In this episode, we talk about what it takes to design and evolve a programming language in production. We discuss the influences behind Kotlin, the tradeoffs that shaped it, and why interoperability with Java became so central to its success.
Andrey also explains why he is building CodeSpeak as a response to growing code complexity in an era of LLM agents. He believes keeping humans in control of the software development lifecycle will matter even more as AI becomes more capable. Andrey also closed our converstion with a message to software engineers sceptical about AI:
“There is quite a bit of skill to using these AI coding tools. You can learn it, you can get a lot better at it. Do not necessarily believe everyone on Twitter: some people claim crazy things! Still, you can be very productive with these things when you use them well, and it’s absolutely worth investing into that.

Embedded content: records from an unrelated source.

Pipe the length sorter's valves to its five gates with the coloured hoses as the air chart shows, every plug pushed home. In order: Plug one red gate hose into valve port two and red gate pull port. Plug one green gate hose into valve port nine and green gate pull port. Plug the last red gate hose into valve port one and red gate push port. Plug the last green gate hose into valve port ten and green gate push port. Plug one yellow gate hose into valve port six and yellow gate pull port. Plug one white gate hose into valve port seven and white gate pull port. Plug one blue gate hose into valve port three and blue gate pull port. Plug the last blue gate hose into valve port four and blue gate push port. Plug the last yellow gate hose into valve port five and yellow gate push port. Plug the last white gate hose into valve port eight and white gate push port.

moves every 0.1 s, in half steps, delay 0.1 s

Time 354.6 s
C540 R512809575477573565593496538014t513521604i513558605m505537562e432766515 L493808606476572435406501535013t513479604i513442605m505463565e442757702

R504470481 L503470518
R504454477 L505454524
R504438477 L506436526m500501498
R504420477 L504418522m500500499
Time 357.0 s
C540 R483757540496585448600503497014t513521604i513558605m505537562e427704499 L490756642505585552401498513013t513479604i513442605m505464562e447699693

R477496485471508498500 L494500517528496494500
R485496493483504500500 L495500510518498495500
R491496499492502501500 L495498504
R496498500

In the future, it will still be engineers building complex systems. Keep that in mind: it’s not like we all go to nothing.”
10 rarely mentioned details about the history of Kotlin, and Andrey’s thoughts on the next big programming language
Here are 10 things that were new to me on the history of Kotlin, and ideas from Andrey I paid special attention to:
1. Kotlin was born because Java stagnated for six years. By 2010, the last major Java release was Java 5 (2004). Java 6 (released in 2006) made zero language changes, Java 7 (released in 2011) made minor ones, and lambdas didn’t arrive until 2014. Meanwhile C# had lambdas, properties, and more — creating a clear market opening.
2. Kotlin’s first version was not a compiler: it was an IDE plugin. In a smart move, Andrey decided to build an IDE plugin that utilized IntelliJ’s parsing infrastructure first. This let Andrey demo the language interactively before anything could compile.! As he recalled: “I could show off the language as if it existed because it had some tooling, but I couldn’t compile anything.”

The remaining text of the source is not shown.